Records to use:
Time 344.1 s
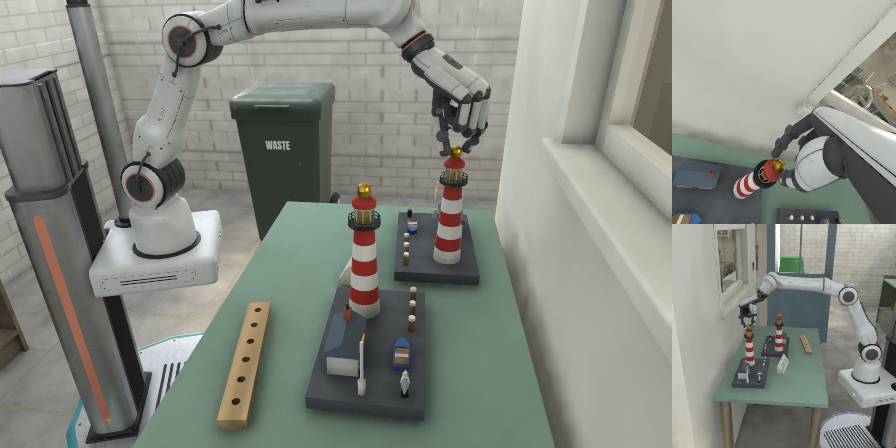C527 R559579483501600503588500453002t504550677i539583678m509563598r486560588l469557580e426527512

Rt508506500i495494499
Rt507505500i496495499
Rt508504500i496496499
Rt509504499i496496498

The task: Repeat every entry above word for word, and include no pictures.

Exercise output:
Time 344.1 s
C527 R559579483501600503588500453002t504550677i539583678m509563598r486560588l469557580e426527512

Rt508506500i495494499
Rt507505500i496495499
Rt508504500i496496499
Rt509504499i496496498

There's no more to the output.